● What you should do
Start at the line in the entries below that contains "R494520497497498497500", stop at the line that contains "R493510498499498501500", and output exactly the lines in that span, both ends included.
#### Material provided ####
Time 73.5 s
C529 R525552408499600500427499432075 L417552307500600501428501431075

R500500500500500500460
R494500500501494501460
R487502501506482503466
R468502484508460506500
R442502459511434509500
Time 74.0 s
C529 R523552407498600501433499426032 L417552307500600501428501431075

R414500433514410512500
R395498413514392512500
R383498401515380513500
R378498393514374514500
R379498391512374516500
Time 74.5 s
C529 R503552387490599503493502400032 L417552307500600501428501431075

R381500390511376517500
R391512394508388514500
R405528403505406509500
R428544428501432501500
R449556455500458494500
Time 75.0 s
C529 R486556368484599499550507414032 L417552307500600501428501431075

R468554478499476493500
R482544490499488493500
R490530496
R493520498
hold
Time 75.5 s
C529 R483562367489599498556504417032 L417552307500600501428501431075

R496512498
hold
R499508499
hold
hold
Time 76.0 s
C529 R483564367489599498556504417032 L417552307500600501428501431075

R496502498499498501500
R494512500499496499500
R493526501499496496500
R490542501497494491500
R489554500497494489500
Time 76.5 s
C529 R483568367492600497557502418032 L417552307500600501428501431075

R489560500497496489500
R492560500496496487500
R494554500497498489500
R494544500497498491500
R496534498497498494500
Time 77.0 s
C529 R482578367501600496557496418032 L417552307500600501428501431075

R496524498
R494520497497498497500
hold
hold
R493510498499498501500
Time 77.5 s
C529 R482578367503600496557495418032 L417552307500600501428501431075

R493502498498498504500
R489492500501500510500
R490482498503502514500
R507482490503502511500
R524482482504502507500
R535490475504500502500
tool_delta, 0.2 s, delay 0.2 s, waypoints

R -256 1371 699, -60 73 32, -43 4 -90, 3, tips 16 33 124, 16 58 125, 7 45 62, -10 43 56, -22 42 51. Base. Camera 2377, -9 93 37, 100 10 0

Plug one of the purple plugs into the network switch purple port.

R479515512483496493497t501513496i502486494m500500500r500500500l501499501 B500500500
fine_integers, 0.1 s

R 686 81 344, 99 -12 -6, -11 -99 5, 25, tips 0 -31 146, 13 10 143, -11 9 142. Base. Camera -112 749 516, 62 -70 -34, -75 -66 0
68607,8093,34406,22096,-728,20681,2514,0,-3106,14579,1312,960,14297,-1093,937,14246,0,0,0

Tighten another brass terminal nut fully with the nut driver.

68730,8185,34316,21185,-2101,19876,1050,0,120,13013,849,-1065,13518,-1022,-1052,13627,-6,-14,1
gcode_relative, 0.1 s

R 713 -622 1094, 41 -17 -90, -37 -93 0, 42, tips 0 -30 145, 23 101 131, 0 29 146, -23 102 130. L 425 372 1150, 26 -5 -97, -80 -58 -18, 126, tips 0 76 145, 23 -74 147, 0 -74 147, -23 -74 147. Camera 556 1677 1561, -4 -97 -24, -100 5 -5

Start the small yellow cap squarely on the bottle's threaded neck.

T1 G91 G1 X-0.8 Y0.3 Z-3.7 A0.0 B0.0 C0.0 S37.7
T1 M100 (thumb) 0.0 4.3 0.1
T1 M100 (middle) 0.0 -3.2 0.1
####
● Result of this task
R494520497497498497500
hold
hold
R493510498499498501500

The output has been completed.